Zirkusromantik mit der Familie


Der Schreiner Lukas Keller (30) steht schon vor der dritten Zirkus-Tournee.
Der Schreiner Lukas Keller (30) steht schon vor der dritten Zirkus-Tournee.
Lukas Kellers Zuhause ist bunt und eng: Zusammen mit seiner Freundin und der gemeinsamen dreijährigen Tochter lebt er auf 15 m2 im Winterquartier des Circolino Pipistrello in Rikon. Platz hat im kleinen Zirkuswagen neben Bett und Kleiderschrank nicht viel. An den beschränkten Wohnraum musste sich der 30-Jährige ebenso gewöhnen wie an das ständige Leben in der Gemeinschaft. Gegessen wird in einem grossen Küchenwagen. In einer ehemaligen Lagerhalle sind neben geheizten Proberäumen auch Duschen und Toiletten untergebracht. Wenn der Zirkus im Frühling auf Tournee geht, muss das ein lustiger Anblick sein. Traktoren ziehen dann die kleinen, farbigen Wagen hinter sich her. «Das ist echte Zirkusromantik, wenn wir durch die Dörfer tuckern und die Leute uns zuwinken», sagt der Schreiner. Im Sommer gastieren die Zirkusleute fast die ganze Zeit auf Schulhöfen und öffentlichen Plätzen. «Immer unter Leuten zu sein, ist anstrengend», meint er. Trotzdem, der Umgang mit Menschen muss Lukas Keller gefallen, denn der Circolino Pipistrello ist ein Mitmach-Zirkus. Ab Mitte April ist er während eines halben Jahres in der ganzen Deutschschweiz unterwegs. Meistens sind es Schulkinder, welche mit der Truppe das Zelt aufbauen, ein Programm einstudieren und dann schliesslich in der Manege stehen. «Die Kinder nehmen eine Woche lang am Zirkusleben teil. Es geht um das Erlebnis», erklärt der Bieler. «Wir haben einen dankbaren Job. Die Kinder haben Freude und bei der Abschlussvorstellung sitzen lauter stolze Eltern, Geschwister und Grosseltern im Publikum.» Im Moment noch ist es im Circolino Pipistrello ruhig. Nach zwei Monaten Winterpause studieren die Zirkusleute derzeit ihr neues Programm ein. Jeden Tag proben sie bis zu sieben Stunden lang. Und nebenbei haben sie für die Tournee viel vorzubereiten, denn sie erledigen sämtliche Büro- und Marketingarbeiten selbst und werkeln an der Zirkusausstattung.

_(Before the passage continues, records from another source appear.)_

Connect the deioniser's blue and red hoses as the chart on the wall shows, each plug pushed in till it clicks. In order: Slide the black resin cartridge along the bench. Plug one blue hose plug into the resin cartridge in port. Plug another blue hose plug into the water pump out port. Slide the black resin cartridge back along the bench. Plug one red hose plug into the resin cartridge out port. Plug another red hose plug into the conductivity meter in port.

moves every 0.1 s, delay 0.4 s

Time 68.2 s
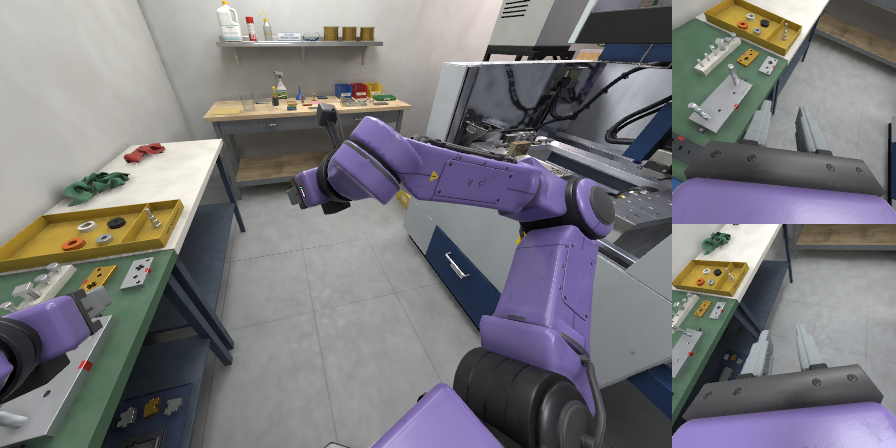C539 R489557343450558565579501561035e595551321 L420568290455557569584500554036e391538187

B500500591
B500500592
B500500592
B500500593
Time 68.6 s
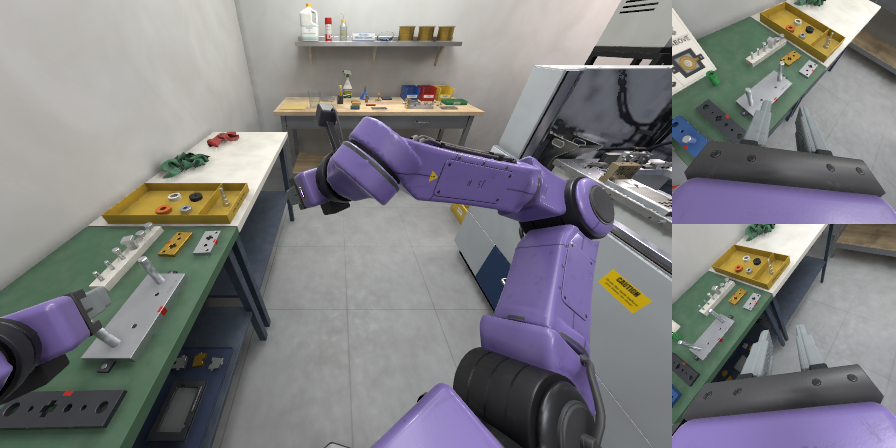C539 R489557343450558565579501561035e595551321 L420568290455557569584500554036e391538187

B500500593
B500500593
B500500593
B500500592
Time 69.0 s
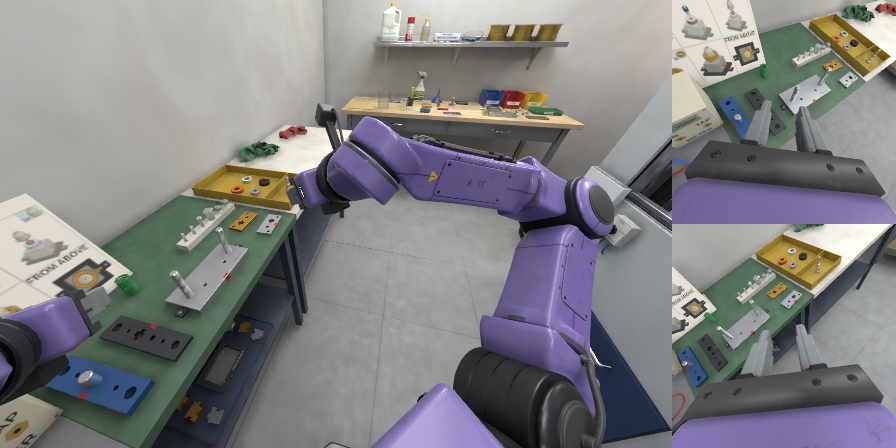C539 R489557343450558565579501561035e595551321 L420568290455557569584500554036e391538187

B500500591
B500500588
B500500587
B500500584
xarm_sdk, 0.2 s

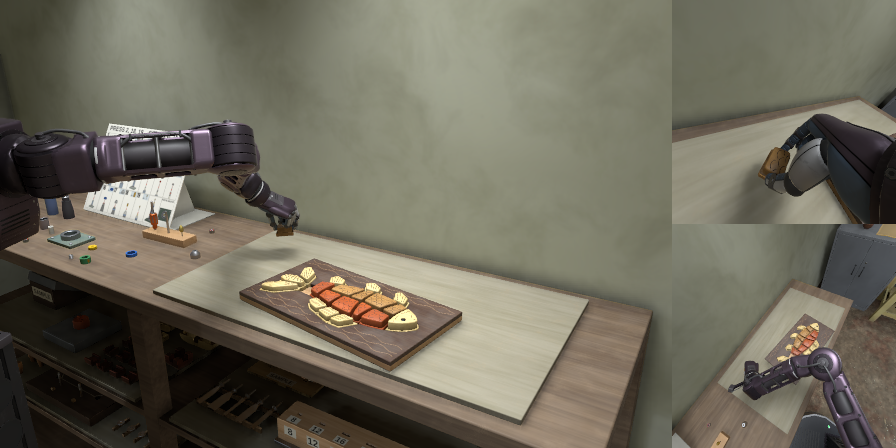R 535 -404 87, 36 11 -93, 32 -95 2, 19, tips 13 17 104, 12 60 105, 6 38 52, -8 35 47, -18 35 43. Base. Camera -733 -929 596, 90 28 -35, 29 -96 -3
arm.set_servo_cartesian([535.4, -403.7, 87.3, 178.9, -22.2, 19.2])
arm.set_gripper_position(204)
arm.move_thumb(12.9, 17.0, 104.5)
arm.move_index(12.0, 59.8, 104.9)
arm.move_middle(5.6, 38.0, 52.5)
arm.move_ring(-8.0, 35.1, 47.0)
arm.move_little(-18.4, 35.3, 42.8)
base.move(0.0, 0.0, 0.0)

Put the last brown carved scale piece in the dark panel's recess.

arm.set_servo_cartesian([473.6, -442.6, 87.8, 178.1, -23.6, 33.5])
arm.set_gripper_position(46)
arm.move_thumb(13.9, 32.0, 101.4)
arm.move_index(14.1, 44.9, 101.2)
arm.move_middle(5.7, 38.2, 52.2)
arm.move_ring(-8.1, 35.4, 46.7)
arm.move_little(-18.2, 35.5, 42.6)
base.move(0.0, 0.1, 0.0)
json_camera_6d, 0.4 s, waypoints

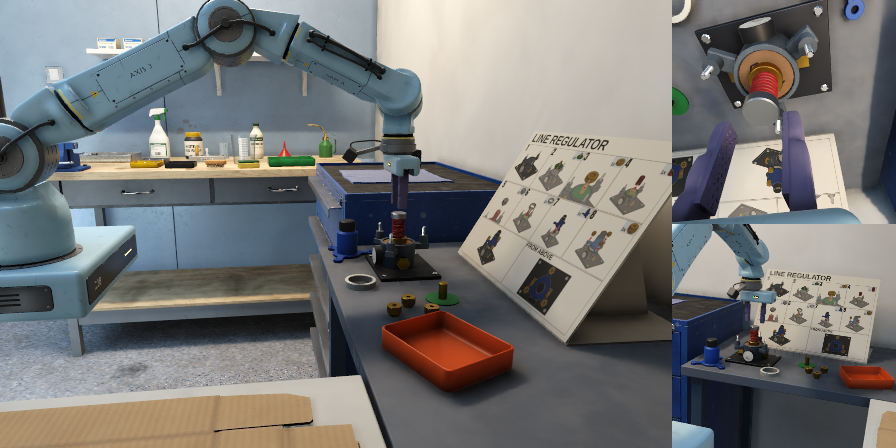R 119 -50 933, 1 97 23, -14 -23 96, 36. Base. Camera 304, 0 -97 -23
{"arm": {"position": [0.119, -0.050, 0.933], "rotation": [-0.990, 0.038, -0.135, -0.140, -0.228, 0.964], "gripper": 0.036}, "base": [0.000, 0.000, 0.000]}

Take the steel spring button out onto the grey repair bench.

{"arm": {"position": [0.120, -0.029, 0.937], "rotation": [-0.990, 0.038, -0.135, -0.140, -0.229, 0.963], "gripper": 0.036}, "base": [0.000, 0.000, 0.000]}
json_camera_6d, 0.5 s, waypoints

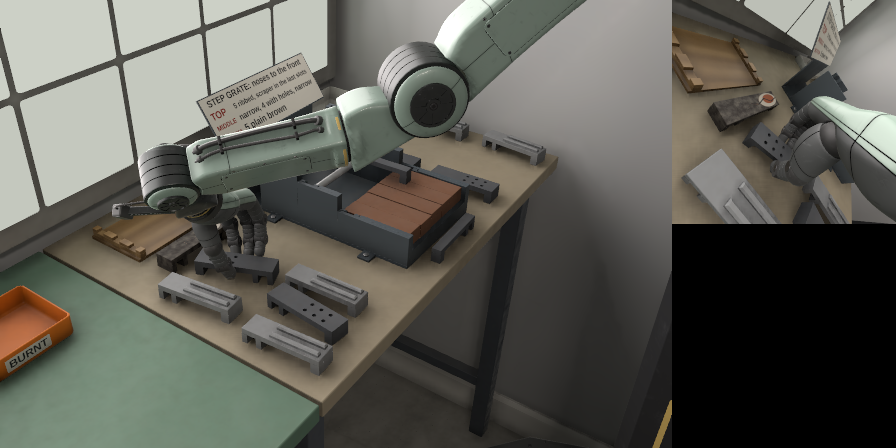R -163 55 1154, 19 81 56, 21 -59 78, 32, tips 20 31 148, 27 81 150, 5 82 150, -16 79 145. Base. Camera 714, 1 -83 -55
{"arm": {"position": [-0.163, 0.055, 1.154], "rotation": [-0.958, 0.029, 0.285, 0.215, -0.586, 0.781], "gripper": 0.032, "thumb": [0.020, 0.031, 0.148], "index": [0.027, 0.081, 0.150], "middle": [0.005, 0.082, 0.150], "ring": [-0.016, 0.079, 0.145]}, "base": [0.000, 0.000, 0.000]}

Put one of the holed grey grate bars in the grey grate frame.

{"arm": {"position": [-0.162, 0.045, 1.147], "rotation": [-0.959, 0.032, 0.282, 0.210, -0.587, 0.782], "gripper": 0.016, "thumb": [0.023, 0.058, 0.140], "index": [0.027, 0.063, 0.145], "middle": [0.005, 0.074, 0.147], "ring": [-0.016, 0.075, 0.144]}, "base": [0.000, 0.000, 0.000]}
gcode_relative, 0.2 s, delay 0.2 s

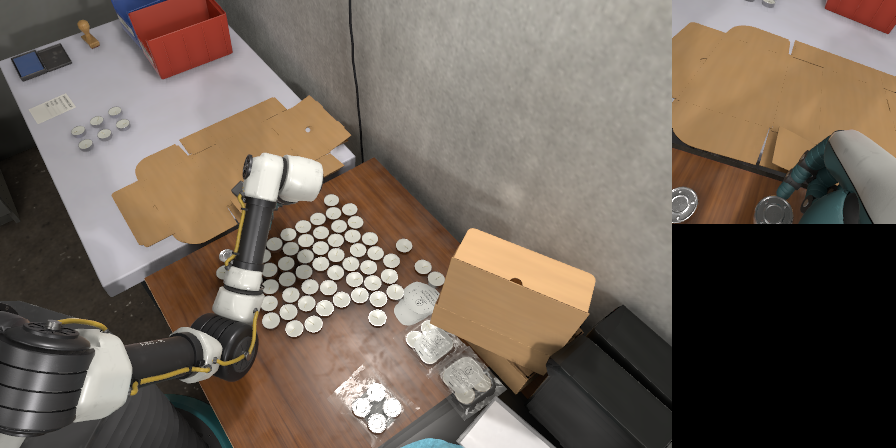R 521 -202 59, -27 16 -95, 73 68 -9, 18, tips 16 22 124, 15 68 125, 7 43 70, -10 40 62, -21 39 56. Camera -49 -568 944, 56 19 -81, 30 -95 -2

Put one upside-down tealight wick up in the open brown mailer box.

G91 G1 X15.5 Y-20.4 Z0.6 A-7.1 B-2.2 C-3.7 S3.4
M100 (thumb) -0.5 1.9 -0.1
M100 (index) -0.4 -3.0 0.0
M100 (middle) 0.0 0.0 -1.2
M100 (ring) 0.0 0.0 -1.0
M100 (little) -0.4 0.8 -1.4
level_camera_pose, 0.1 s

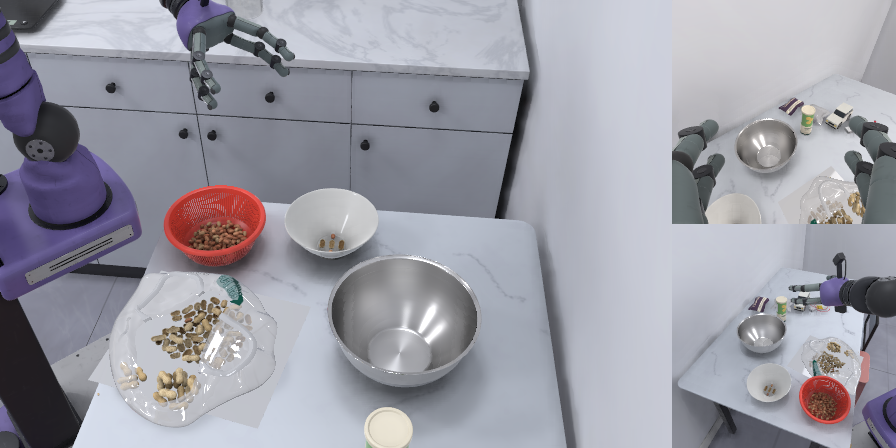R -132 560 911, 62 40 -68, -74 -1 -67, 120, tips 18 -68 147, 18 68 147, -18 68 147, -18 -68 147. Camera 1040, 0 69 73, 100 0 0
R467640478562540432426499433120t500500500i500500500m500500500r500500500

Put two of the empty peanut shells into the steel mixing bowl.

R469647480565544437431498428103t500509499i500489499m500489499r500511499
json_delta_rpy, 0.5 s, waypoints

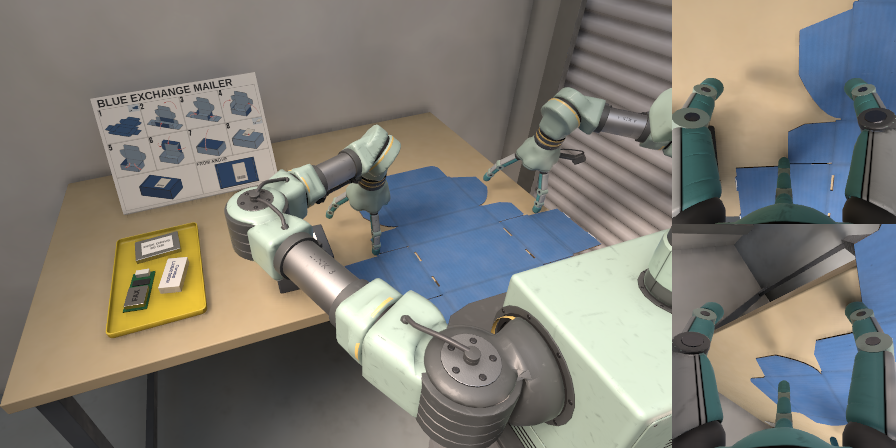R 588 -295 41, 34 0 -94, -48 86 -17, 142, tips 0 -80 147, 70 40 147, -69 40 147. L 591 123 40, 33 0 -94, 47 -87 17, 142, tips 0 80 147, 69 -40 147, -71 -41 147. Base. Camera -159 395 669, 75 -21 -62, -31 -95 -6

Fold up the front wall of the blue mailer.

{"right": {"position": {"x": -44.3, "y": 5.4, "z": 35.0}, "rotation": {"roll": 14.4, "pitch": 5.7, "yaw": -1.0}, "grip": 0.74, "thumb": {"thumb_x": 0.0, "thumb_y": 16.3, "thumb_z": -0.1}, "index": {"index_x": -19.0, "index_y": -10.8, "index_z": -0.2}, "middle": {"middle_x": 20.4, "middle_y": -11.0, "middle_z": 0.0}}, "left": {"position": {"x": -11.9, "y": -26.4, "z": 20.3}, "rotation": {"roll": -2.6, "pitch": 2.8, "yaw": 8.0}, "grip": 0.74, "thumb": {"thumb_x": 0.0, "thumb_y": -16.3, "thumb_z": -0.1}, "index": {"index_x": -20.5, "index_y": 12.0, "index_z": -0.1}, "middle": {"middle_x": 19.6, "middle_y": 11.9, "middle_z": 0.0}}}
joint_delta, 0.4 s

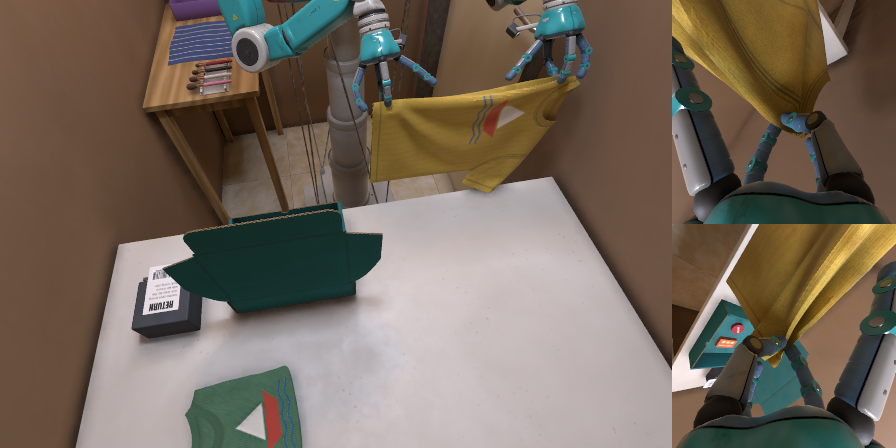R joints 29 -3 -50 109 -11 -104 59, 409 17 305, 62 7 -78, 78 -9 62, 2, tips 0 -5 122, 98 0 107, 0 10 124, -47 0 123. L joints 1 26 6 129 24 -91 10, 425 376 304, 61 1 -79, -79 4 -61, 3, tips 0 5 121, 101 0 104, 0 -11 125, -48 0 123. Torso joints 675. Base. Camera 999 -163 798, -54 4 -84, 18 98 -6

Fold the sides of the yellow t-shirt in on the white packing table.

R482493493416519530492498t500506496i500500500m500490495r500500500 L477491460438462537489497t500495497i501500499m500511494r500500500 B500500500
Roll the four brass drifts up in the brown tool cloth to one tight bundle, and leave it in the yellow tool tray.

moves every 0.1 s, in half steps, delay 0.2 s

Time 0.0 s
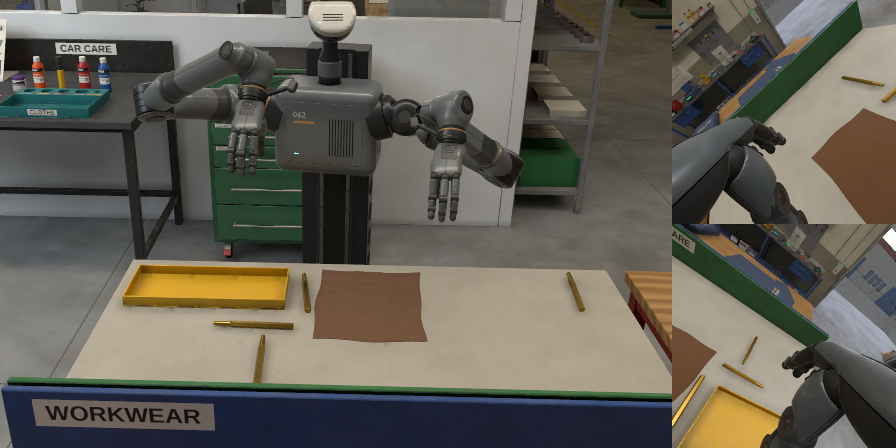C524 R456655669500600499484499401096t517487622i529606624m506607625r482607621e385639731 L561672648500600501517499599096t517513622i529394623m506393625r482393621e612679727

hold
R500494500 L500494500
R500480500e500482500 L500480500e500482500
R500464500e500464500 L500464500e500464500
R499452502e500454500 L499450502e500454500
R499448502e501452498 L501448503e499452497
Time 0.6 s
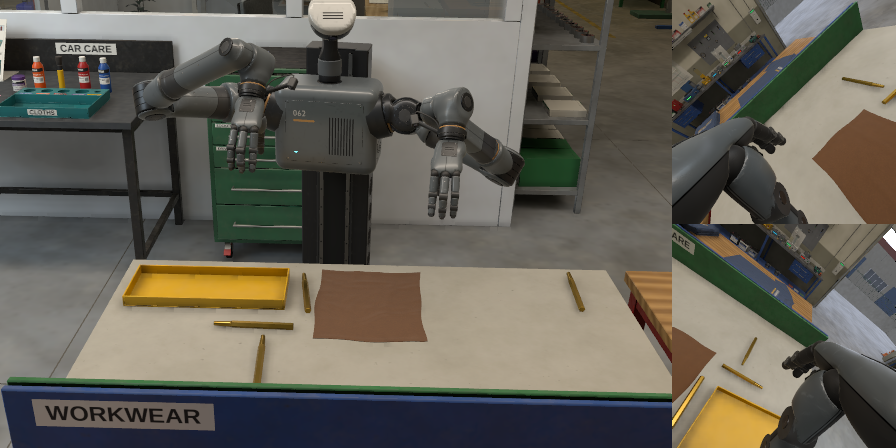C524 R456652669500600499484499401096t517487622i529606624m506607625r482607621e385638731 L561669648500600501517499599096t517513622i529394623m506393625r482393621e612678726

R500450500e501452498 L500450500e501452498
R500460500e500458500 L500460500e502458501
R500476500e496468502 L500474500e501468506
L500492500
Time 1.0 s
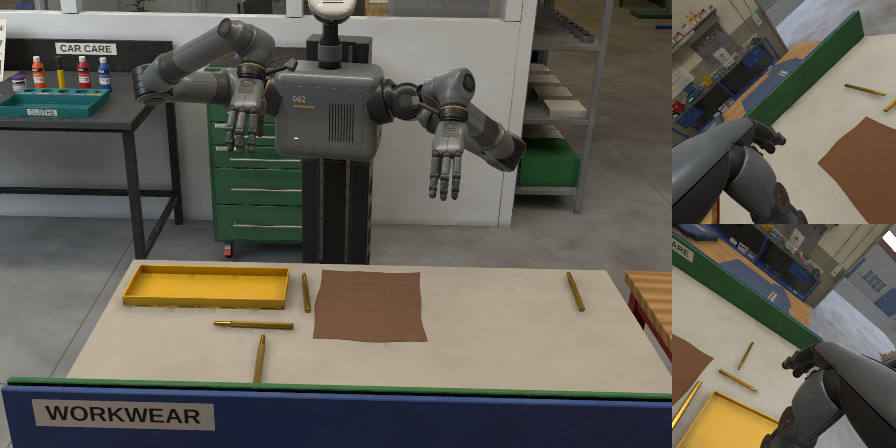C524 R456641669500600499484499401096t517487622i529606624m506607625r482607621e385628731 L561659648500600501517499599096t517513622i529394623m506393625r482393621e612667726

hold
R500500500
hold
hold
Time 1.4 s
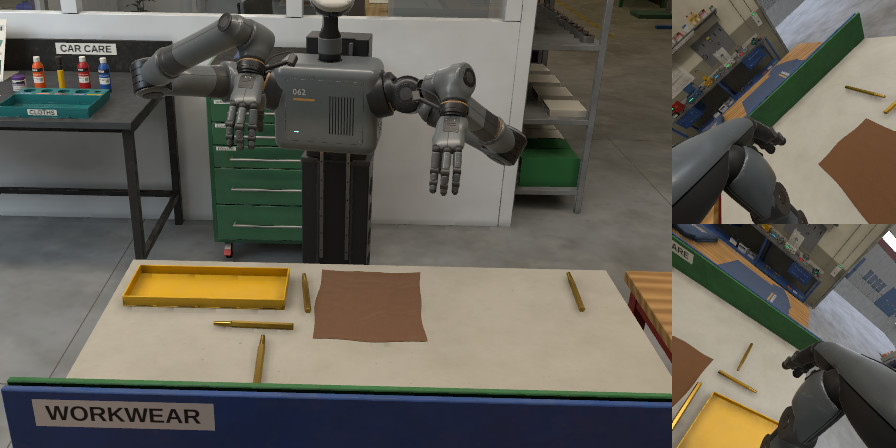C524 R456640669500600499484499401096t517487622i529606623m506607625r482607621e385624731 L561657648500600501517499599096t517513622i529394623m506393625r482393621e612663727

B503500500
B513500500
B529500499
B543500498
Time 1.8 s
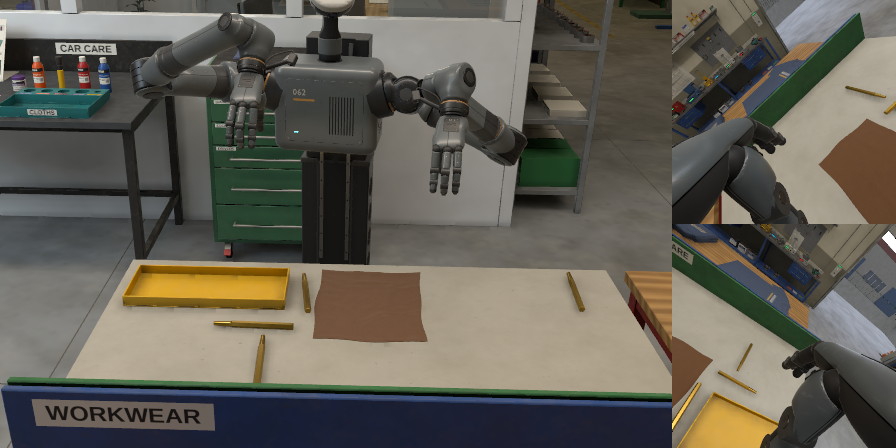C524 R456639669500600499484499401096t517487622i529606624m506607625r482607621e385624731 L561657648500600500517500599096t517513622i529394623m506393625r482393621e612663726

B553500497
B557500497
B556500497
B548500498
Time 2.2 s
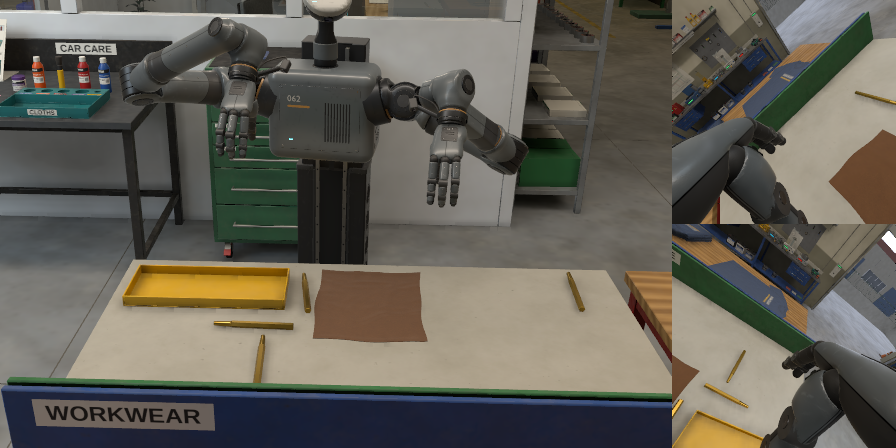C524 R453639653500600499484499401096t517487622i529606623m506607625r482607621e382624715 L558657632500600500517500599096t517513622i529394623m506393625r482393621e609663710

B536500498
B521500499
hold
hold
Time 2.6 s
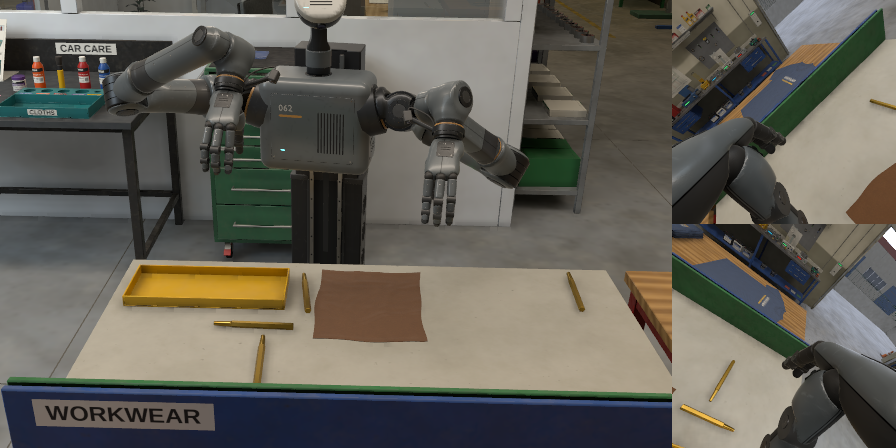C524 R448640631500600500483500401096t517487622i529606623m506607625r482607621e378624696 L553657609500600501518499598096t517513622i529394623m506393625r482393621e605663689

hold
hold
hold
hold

Die insgesamt 17 Zirkusleute sind allesamt Laien, die aus verschiedenen Berufsrichtungen kommen. Einige davon bringen Vorwissen in Artistik oder Theater mit. Lukas Kellers Mitbringsel war die Musik. Er hatte während der Schreinerlehre seine erste Band und organisierte Konzerte in einem kleinen Kulturlokal. Heute spielt er Klavier und Kontrabass – und ein bisschen Gitarre und Akkordeon. Im Zirkus jedoch macht er nicht nur Musik. Manchmal ist er Artist auf dem Trapez, bringt den Kindern das Seiltanzen bei oder leitet den Zirkus als Direktor.
Dass Lukas Keller zum Zirkus kam, war Zufall. Nach der Schrei- nerlehre machte der Bieler die Berufsmatur, absolvierte eine musikalische Grundausbildung an der Jazzschule Bern und arbeitete temporär, bevor er sich mit 24 Jahren selbständig machte. Gemeinsam mit einem befreundeten Zimmermann betrieb er eine kleine Werkstatt in Biel. Doch als er mit 27 Jahren Vater wurde, merkte er bald, dass ein Teilzeiteinkommen nicht für eine Familie reichen würde. Die Annonce des Circolino Pipistrello in einem lokalen Blatt war eine völlig neue Option. «Wir gingen zu einem Infoabend, waren Feuer und Flamme, und dann ging alles Schlag auf Schlag», erklärt er. Nach einem ersten Jahr hängte die Familie ein zweites an und nun steht bereits die dritte Tournee bevor. Sie soll jedoch auch die letzte sein. Was danach passiert, weiss Lukas Keller noch nicht. Vielleicht steigt er wieder als selbständiger Schreiner ein, vielleicht will er sich beruflich völlig umorientieren. «Ich habe auf jeden Fall keine Angst vor der Zukunft. Nur dass mir das Zirkusleben fehlen könnte, das beängstigt mich im Moment», sagt er lachend.
«Wir gingen zu einem Infoabend, waren Feuer und Flamme, und dann ging alles Schlag auf Schlag.»